Building relational unity
One way I try to live out the charism of the Focolare is through the intentional practice of building relational unity among the Christian campus ministers at the University of Chicago.
When I first arrived on campus nearly 18 years ago, the place was kind of a mess when it came to collaboration among Christian groups. I often joked that you couldn’t say that students would not so much know that “we are Christians by our love,” but more by our “glove”—the boxing gloves we used against each other as each group was competing against each other for more “market share” of the student ministry.
Eighteen years later, I am privileged to witness a new movement of Christian unity on campus, including Protestant and Catholic campus ministries, as we work together in friendship, co-sponsor one another’s ministry events, pray together, and learn to highlight and respect one another’s unique ministry strengths to students and faculty.
Even with the Covid-19 pandemic introducing new challenges to campus ministry, I see that the relationships among the various Christian ministries on campus have only strengthened as a result of the challenges of the pandemic.
Honor each other’s ministry
As I reflect back over this positive shift in the spiritual atmosphere on the campus of the University of Chicago, I believe the origin of this movement of Christian unity began with very simple spiritual practices: friendship-building over meals, praying together over coffee, and “calling out the gold” in one another by finding ways to honor what each ministry is doing on campus.
Personally, I learned these lessons from the Focolare and my friend Dr. John Armstrong, one of the founders of the Initiative, a covenanted community committed to practicing and living Christian unity in the mission of Christ, and an awardee of the Luminosa Award for Christian Unity. I learned from these friends how important it was to patiently build relational unity even among those divided by doctrinal disagreements.
Increasingly I am seeing the culture of U.S. college campuses shifting with respect to their posture toward Christianity. Before, students might have been curious about “those Christians” and their “odd” beliefs. Now the word “Christianity” or “Christian” conjures up negative connotations, prejudices and outright hostility.
Students I work with seem less interested in the theological and doctrinal reasons why there are so many “divisions” in Christianity. To them, Christianity in daily life seems more tied to political ideologies, culture-war positions, or political party affiliations, rather than about following a person who embodies love and unity for all humanity.

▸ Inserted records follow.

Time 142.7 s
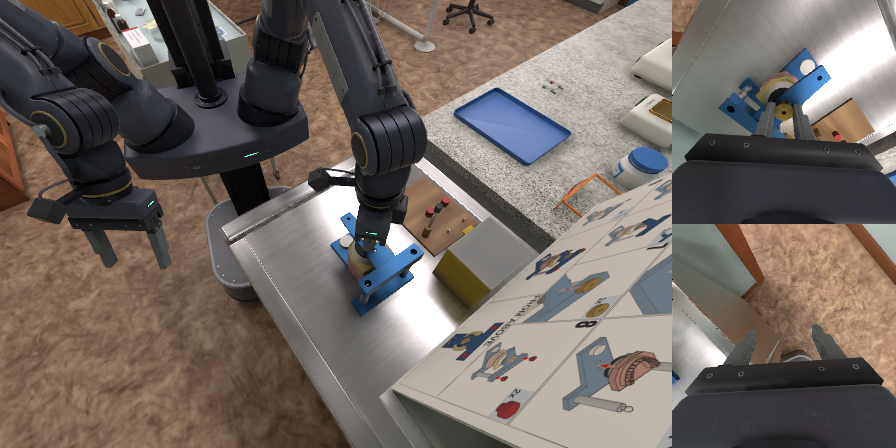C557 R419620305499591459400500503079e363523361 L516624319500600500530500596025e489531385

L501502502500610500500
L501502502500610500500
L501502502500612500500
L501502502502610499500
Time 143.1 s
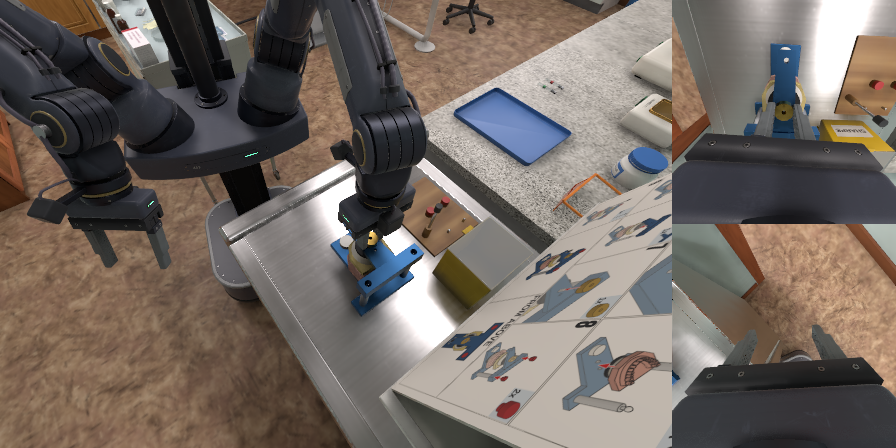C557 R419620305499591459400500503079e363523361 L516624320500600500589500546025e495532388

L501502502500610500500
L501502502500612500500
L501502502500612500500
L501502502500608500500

In this contemporary cultural climate, students may be less interested in pursuing an “ecclesiastical” ecumenism for the sake of resolving theological or doctrinal disagreements—as important as they may be. But I personally believe they are longing to experience an “incarnational” ecumenism—a relational unity that is embodied and practiced in the local context.

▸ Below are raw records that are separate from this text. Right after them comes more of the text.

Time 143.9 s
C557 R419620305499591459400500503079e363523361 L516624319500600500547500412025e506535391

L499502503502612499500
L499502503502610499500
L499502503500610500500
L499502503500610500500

This incarnational ecumenism is one where they can witness Christians and those of other faiths working across differences (whether racial, religious, socioeconomic, generational, ideological, political), and where those efforts are contributing tangibly and collectively to a just society.

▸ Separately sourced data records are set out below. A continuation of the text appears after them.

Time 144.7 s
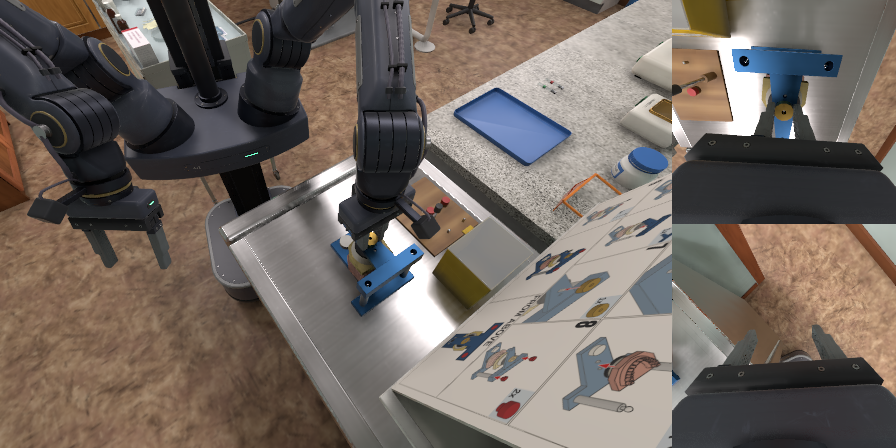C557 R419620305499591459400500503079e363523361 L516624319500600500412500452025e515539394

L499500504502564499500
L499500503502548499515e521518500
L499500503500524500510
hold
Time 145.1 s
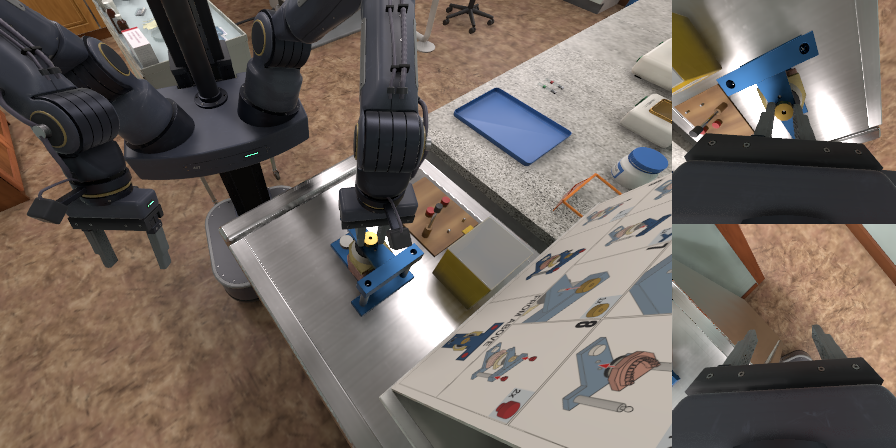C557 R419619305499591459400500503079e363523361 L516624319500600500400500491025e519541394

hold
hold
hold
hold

In some ways, I see today’s students intuitively agreeing with what Pope Francis has shared in 2014, “Ecumenism is a road, a road to be taken together, not only an expectation. Let us not wait until the theologians agree, then be together, we should already now take the road together” (50th anniversary of Unitatis redintegratio, the Vatican II decree on ecumenism).
So on my particular campus, I like to ask my students, “What is the unique road we can take together now in our neighborhood, across all our various differences, that will contribute to a kind of just and flourishing community in our midst?”
They inevitably come up with various practical initiatives and tangible ways of how Christians especially can work together to address the concrete social and spiritual crises they are concerned about in life. So I’m learning to humble myself, listen carefully to their passions, and partner with our young people on initiatives which I normally would not find myself doing on my own.